The model was developed from 63 male Sprague-Dawley rats (Harlan Nederlands B.V.; body weight 220-367 g) studied at AstraZeneca R&D Molndal, Sweden. Rats were instrumented with arterial (carotid) and venous (jugular) catheters and allowed 5-8 days of recovery. They were fasted 14 h prior to dosing and throughout the experiment.

Animals received an IV constant-rate infusion of nicotinic acid (NiAc) or vehicle in 8 groups: vehicle / 1 / 5 / 20 umol/kg over 30 min (n = 10 / 4 / 8 / 9) and vehicle / 5 / 10 / 51 umol/kg over 300 min (n = 8 / 9 / 8 / 7). NiAc was measured by LC-MS (LLOQ 1 nmol/L, linear 0.001-28 umol/L) and NEFA by enzymatic colorimetric assay.
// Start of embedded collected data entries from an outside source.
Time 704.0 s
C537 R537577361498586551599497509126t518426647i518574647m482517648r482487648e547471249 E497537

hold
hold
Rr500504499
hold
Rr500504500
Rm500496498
Endogenous NiAc was estimated to be 6.8 nmol/L on average (population range 4.8-15 nmol/L per Eq. 12 / Appendix A); baseline NEFA ranged 0.3-1.1 mmol/L.

The same information is available programmatically via the model’s population metadata (readModelDb("Ahlstrom_2010_nicotinicAcid_rat")$population).

Source trace

Per-parameter origin is recorded as an in-file comment next to each ini() entry in inst/modeldb/specificDrugs/Ahlstrom_2010_nicotinicAcid_rat.R. The table below collects them in one place for review.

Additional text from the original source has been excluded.